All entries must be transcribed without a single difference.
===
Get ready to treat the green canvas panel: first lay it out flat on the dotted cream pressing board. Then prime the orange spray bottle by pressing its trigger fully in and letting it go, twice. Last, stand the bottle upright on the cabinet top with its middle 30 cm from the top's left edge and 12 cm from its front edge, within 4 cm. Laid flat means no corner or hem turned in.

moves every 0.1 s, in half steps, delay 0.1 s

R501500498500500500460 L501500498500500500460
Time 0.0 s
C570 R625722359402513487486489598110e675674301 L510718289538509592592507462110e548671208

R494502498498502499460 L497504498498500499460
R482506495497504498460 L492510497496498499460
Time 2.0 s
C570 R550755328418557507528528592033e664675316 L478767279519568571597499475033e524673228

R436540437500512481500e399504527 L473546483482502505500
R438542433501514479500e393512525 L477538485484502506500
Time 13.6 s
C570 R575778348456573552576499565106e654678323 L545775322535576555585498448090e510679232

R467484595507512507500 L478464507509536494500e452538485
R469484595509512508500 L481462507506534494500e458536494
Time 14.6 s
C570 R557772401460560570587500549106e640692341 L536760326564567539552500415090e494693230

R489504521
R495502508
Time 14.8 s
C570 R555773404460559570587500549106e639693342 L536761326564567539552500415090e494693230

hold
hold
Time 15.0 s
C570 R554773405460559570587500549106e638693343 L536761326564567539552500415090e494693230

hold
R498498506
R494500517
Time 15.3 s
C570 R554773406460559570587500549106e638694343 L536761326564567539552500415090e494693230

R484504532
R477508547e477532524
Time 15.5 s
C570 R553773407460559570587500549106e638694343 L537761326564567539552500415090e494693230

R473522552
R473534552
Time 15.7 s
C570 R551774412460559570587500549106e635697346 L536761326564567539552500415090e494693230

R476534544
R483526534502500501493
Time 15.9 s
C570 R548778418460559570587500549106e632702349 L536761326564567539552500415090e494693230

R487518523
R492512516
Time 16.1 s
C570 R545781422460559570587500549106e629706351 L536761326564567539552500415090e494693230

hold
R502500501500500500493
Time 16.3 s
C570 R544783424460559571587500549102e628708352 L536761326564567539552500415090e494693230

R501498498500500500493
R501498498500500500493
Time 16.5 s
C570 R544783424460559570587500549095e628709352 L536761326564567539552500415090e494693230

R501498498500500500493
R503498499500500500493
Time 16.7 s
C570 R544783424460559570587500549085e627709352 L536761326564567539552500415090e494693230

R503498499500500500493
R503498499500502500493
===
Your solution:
Get ready to treat the green canvas panel: first lay it out flat on the dotted cream pressing board. Then prime the orange spray bottle by pressing its trigger fully in and letting it go, twice. Last, stand the bottle upright on the cabinet top with its middle 30 cm from the top's left edge and 12 cm from its front edge, within 4 cm. Laid flat means no corner or hem turned in.

moves every 0.1 s, in half steps, delay 0.1 s

R501500498500500500460 L501500498500500500460
Time 0.0 s
C570 R625722359402513487486489598110e675674301 L510718289538509592592507462110e548671208

R494502498498502499460 L497504498498500499460
R482506495497504498460 L492510497496498499460
Time 2.0 s
C570 R550755328418557507528528592033e664675316 L478767279519568571597499475033e524673228

R436540437500512481500e399504527 L473546483482502505500
R438542433501514479500e393512525 L477538485484502506500
Time 13.6 s
C570 R575778348456573552576499565106e654678323 L545775322535576555585498448090e510679232

R467484595507512507500 L478464507509536494500e452538485
R469484595509512508500 L481462507506534494500e458536494
Time 14.6 s
C570 R557772401460560570587500549106e640692341 L536760326564567539552500415090e494693230

R489504521
R495502508
Time 14.8 s
C570 R555773404460559570587500549106e639693342 L536761326564567539552500415090e494693230

hold
hold
Time 15.0 s
C570 R554773405460559570587500549106e638693343 L536761326564567539552500415090e494693230

hold
R498498506
R494500517
Time 15.3 s
C570 R554773406460559570587500549106e638694343 L536761326564567539552500415090e494693230

R484504532
R477508547e477532524
Time 15.5 s
C570 R553773407460559570587500549106e638694343 L537761326564567539552500415090e494693230

R473522552
R473534552
Time 15.7 s
C570 R551774412460559570587500549106e635697346 L536761326564567539552500415090e494693230

R476534544
R483526534502500501493
Time 15.9 s
C570 R548778418460559570587500549106e632702349 L536761326564567539552500415090e494693230

R487518523
R492512516
Time 16.1 s
C570 R545781422460559570587500549106e629706351 L536761326564567539552500415090e494693230

hold
R502500501500500500493
Time 16.3 s
C570 R544783424460559571587500549102e628708352 L536761326564567539552500415090e494693230

R501498498500500500493
R501498498500500500493
Time 16.5 s
C570 R544783424460559570587500549095e628709352 L536761326564567539552500415090e494693230

R501498498500500500493
R503498499500500500493
Time 16.7 s
C570 R544783424460559570587500549085e627709352 L536761326564567539552500415090e494693230

R503498499500500500493
R503498499500502500493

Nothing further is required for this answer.